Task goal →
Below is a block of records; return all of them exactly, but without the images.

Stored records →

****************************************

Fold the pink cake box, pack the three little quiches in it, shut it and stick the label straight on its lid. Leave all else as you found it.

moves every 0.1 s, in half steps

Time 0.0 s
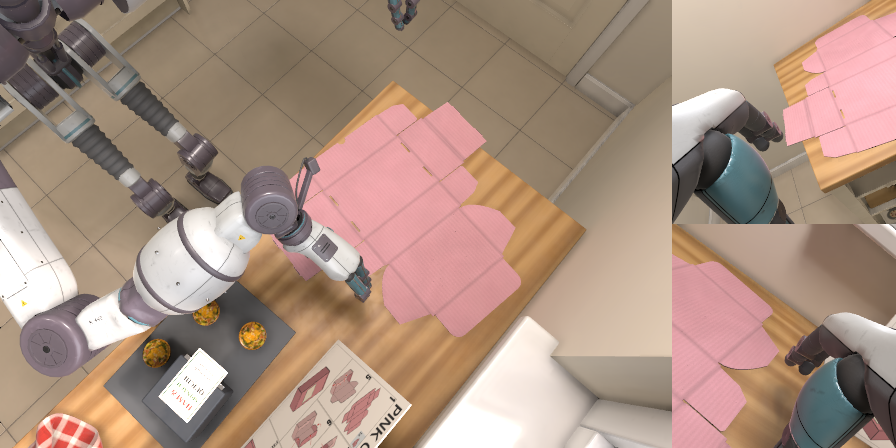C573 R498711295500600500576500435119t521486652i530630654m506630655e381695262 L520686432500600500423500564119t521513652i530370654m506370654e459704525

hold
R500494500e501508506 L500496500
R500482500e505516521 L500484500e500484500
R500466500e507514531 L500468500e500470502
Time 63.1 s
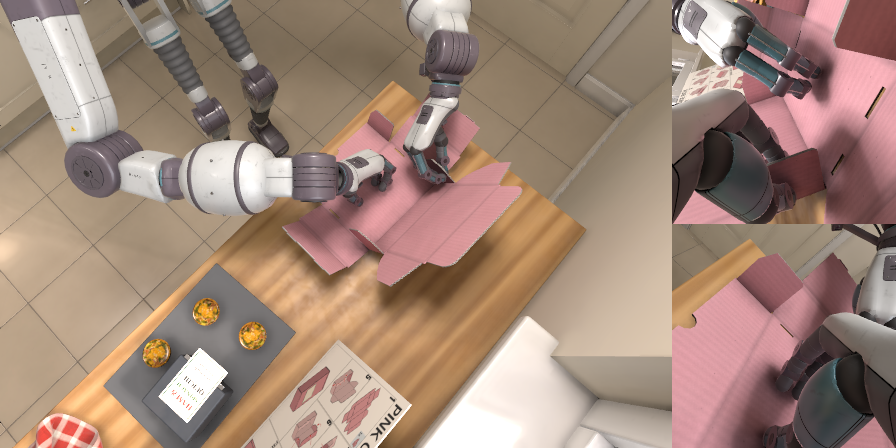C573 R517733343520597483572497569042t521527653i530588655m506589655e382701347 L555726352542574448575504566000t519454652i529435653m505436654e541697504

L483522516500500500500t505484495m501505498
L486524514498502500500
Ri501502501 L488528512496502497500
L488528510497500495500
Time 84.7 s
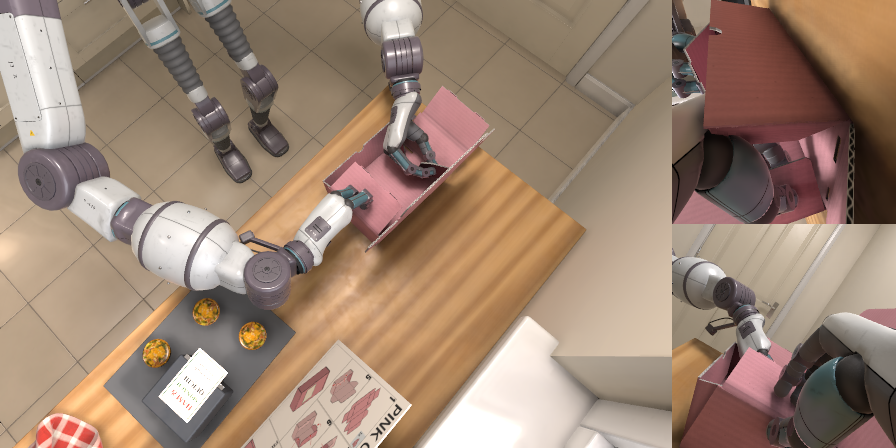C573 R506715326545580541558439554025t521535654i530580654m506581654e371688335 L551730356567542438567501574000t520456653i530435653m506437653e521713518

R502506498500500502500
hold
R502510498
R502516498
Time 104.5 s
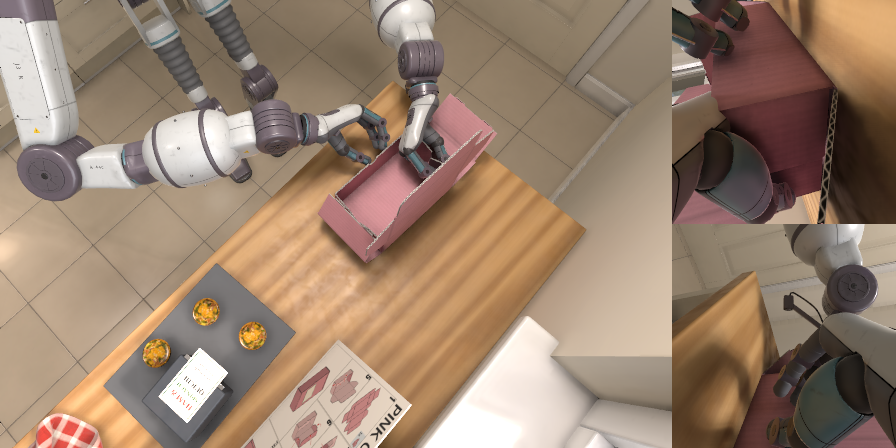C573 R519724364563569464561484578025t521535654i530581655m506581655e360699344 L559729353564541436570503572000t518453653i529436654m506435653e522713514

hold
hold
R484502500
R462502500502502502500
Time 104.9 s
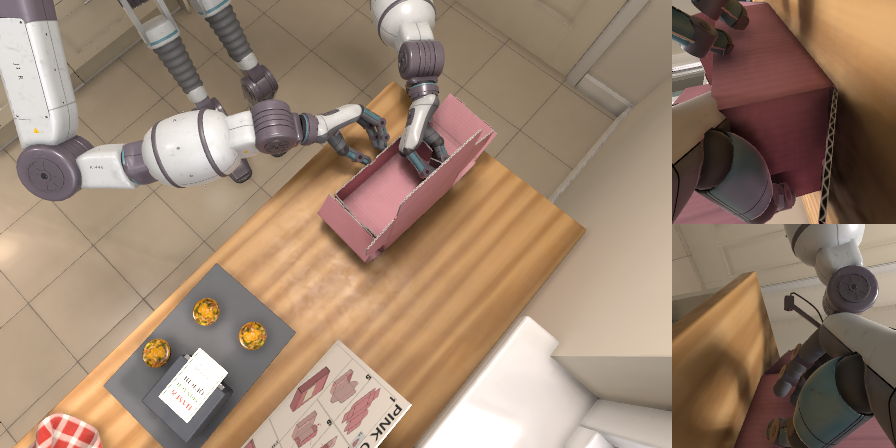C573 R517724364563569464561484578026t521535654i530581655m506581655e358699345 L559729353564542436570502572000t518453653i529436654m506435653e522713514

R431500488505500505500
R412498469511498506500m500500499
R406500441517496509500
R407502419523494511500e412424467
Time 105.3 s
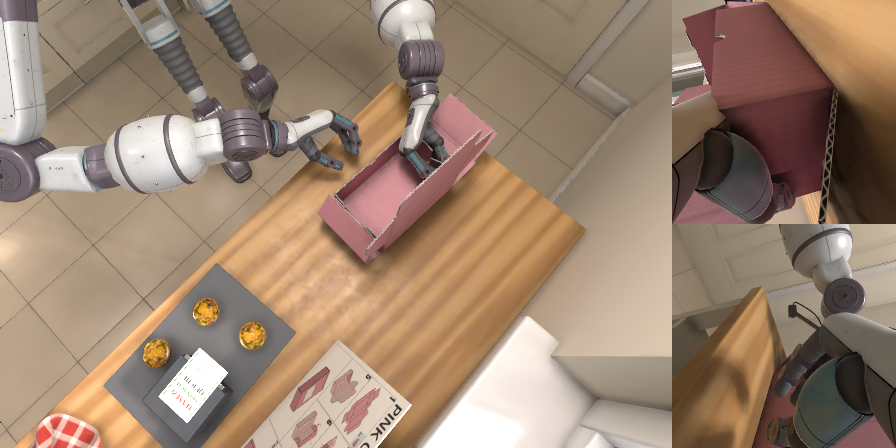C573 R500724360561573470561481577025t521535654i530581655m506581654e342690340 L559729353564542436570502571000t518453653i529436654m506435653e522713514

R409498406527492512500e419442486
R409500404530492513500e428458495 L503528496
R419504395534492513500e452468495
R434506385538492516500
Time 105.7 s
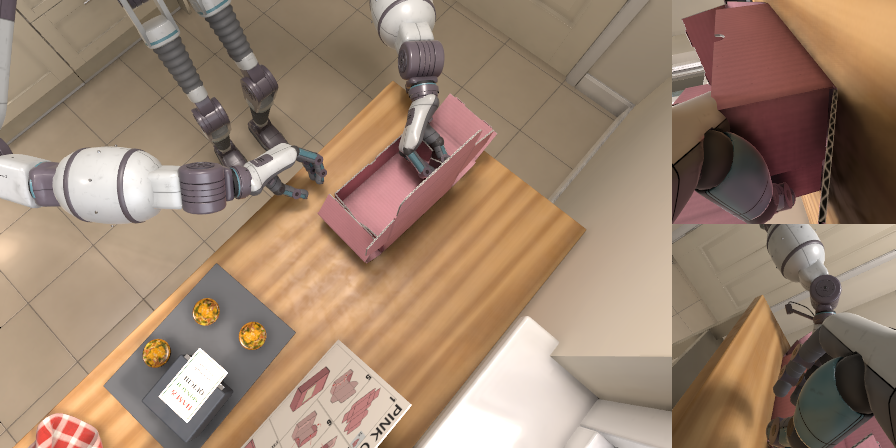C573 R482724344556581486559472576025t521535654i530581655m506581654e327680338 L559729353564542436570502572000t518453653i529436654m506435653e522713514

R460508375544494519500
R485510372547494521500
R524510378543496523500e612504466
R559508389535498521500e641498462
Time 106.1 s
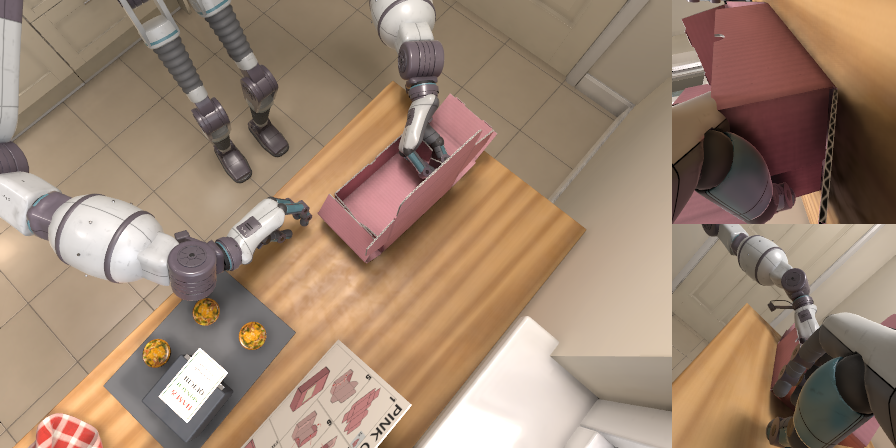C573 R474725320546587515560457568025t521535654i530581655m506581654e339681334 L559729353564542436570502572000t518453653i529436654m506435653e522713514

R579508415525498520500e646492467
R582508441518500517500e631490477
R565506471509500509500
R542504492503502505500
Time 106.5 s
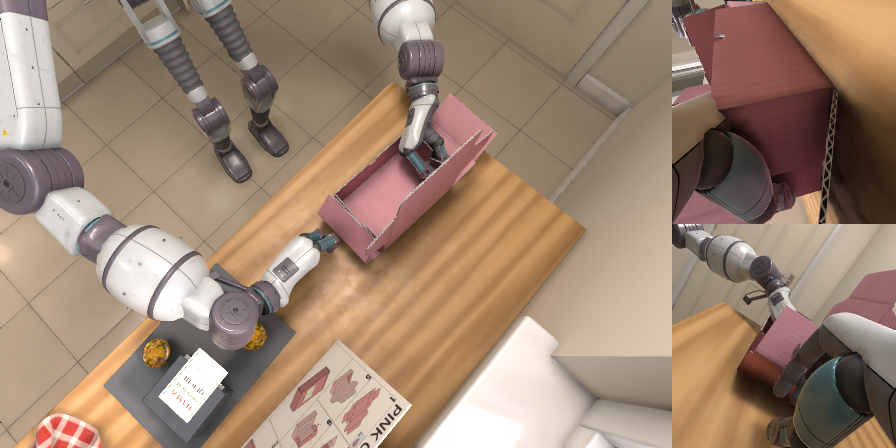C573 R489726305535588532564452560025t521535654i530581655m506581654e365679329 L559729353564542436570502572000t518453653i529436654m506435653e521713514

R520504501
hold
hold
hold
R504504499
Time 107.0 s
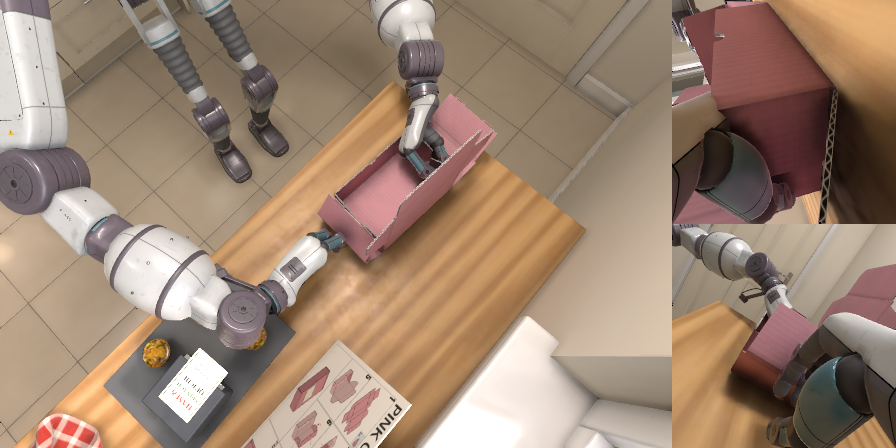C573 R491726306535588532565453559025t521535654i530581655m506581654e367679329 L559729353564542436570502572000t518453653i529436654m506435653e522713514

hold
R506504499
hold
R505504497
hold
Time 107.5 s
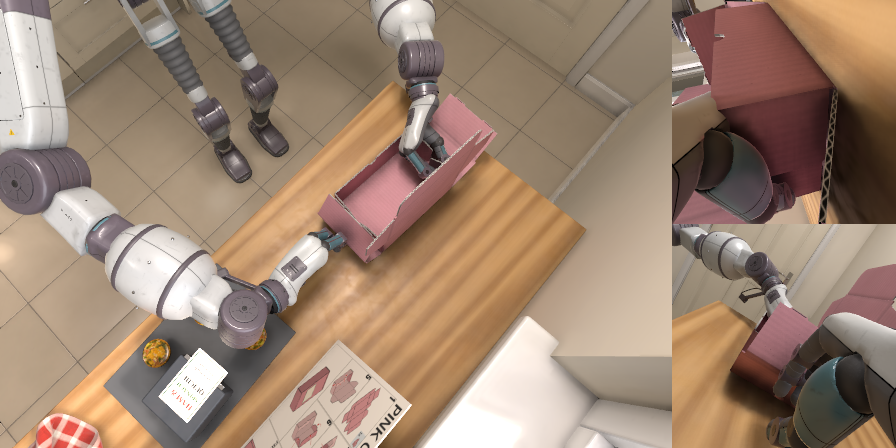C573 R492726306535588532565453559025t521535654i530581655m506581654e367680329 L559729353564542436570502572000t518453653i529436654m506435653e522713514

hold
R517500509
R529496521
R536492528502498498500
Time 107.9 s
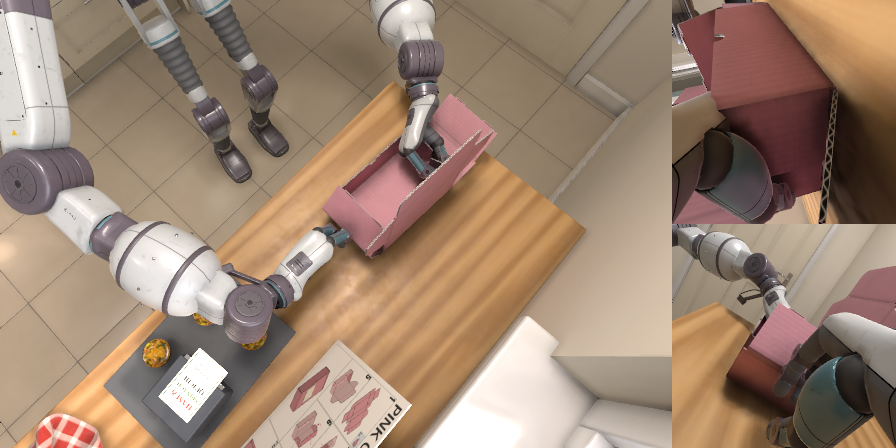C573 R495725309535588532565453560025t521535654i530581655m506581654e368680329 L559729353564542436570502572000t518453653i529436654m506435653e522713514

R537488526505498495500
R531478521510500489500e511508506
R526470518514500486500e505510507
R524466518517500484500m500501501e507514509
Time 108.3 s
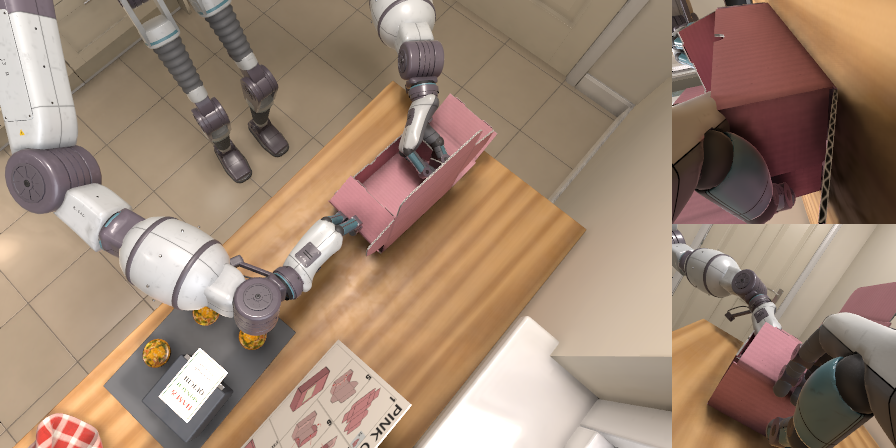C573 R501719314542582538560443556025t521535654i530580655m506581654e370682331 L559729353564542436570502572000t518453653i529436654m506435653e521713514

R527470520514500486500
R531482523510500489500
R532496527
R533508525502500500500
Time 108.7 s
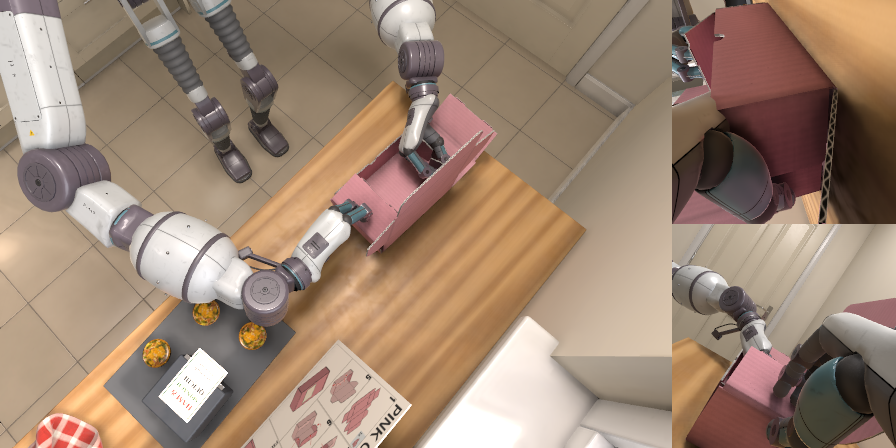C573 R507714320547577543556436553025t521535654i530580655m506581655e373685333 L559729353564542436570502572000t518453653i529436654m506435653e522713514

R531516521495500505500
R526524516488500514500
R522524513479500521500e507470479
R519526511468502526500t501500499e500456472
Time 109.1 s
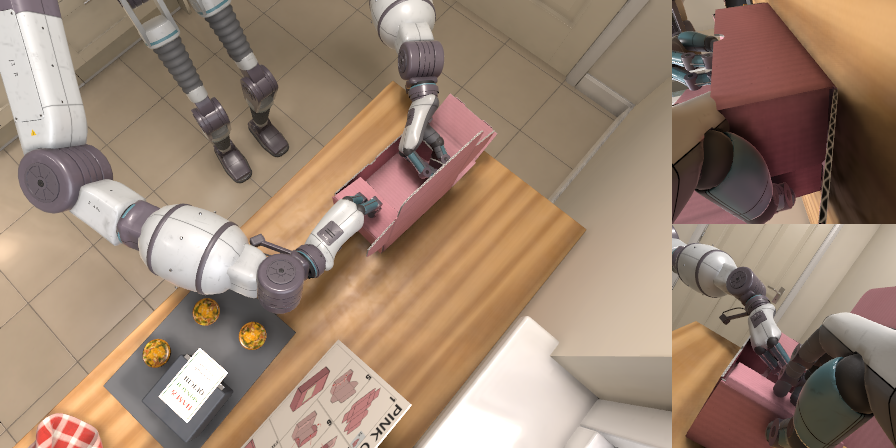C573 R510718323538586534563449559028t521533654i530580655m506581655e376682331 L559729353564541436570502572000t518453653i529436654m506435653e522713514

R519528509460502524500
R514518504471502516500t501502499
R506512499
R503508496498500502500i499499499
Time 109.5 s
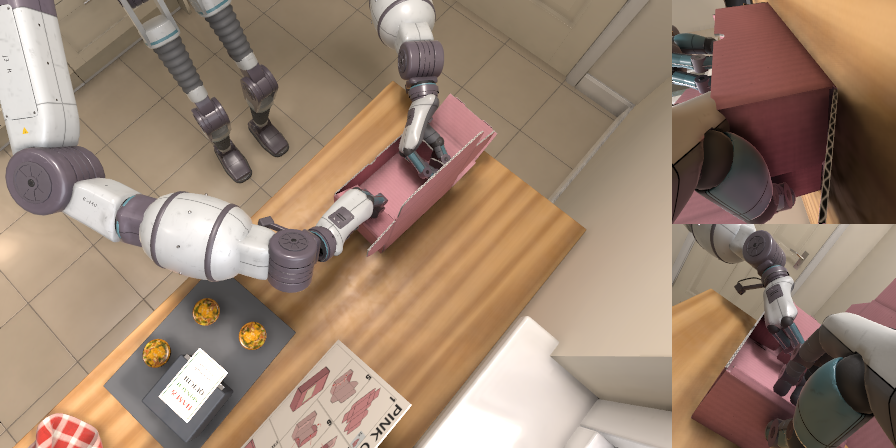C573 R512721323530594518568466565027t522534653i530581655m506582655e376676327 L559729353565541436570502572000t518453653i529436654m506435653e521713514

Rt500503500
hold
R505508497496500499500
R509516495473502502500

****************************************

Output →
Fold the pink cake box, pack the three little quiches in it, shut it and stick the label straight on its lid. Leave all else as you found it.

moves every 0.1 s, in half steps

Time 0.0 s
C573 R498711295500600500576500435119t521486652i530630654m506630655e381695262 L520686432500600500423500564119t521513652i530370654m506370654e459704525

hold
R500494500e501508506 L500496500
R500482500e505516521 L500484500e500484500
R500466500e507514531 L500468500e500470502
Time 63.1 s
C573 R517733343520597483572497569042t521527653i530588655m506589655e382701347 L555726352542574448575504566000t519454652i529435653m505436654e541697504

L483522516500500500500t505484495m501505498
L486524514498502500500
Ri501502501 L488528512496502497500
L488528510497500495500
Time 84.7 s
C573 R506715326545580541558439554025t521535654i530580654m506581654e371688335 L551730356567542438567501574000t520456653i530435653m506437653e521713518

R502506498500500502500
hold
R502510498
R502516498
Time 104.5 s
C573 R519724364563569464561484578025t521535654i530581655m506581655e360699344 L559729353564541436570503572000t518453653i529436654m506435653e522713514

hold
hold
R484502500
R462502500502502502500
Time 104.9 s
C573 R517724364563569464561484578026t521535654i530581655m506581655e358699345 L559729353564542436570502572000t518453653i529436654m506435653e522713514

R431500488505500505500
R412498469511498506500m500500499
R406500441517496509500
R407502419523494511500e412424467
Time 105.3 s
C573 R500724360561573470561481577025t521535654i530581655m506581654e342690340 L559729353564542436570502571000t518453653i529436654m506435653e522713514

R409498406527492512500e419442486
R409500404530492513500e428458495 L503528496
R419504395534492513500e452468495
R434506385538492516500
Time 105.7 s
C573 R482724344556581486559472576025t521535654i530581655m506581654e327680338 L559729353564542436570502572000t518453653i529436654m506435653e522713514

R460508375544494519500
R485510372547494521500
R524510378543496523500e612504466
R559508389535498521500e641498462
Time 106.1 s
C573 R474725320546587515560457568025t521535654i530581655m506581654e339681334 L559729353564542436570502572000t518453653i529436654m506435653e522713514

R579508415525498520500e646492467
R582508441518500517500e631490477
R565506471509500509500
R542504492503502505500
Time 106.5 s
C573 R489726305535588532564452560025t521535654i530581655m506581654e365679329 L559729353564542436570502572000t518453653i529436654m506435653e521713514

R520504501
hold
hold
hold
R504504499
Time 107.0 s
C573 R491726306535588532565453559025t521535654i530581655m506581654e367679329 L559729353564542436570502572000t518453653i529436654m506435653e522713514

hold
R506504499
hold
R505504497
hold
Time 107.5 s
C573 R492726306535588532565453559025t521535654i530581655m506581654e367680329 L559729353564542436570502572000t518453653i529436654m506435653e522713514

hold
R517500509
R529496521
R536492528502498498500
Time 107.9 s
C573 R495725309535588532565453560025t521535654i530581655m506581654e368680329 L559729353564542436570502572000t518453653i529436654m506435653e522713514

R537488526505498495500
R531478521510500489500e511508506
R526470518514500486500e505510507
R524466518517500484500m500501501e507514509
Time 108.3 s
C573 R501719314542582538560443556025t521535654i530580655m506581654e370682331 L559729353564542436570502572000t518453653i529436654m506435653e521713514

R527470520514500486500
R531482523510500489500
R532496527
R533508525502500500500
Time 108.7 s
C573 R507714320547577543556436553025t521535654i530580655m506581655e373685333 L559729353564542436570502572000t518453653i529436654m506435653e522713514

R531516521495500505500
R526524516488500514500
R522524513479500521500e507470479
R519526511468502526500t501500499e500456472
Time 109.1 s
C573 R510718323538586534563449559028t521533654i530580655m506581655e376682331 L559729353564541436570502572000t518453653i529436654m506435653e522713514

R519528509460502524500
R514518504471502516500t501502499
R506512499
R503508496498500502500i499499499
Time 109.5 s
C573 R512721323530594518568466565027t522534653i530581655m506582655e376676327 L559729353565541436570502572000t518453653i529436654m506435653e521713514

Rt500503500
hold
R505508497496500499500
R509516495473502502500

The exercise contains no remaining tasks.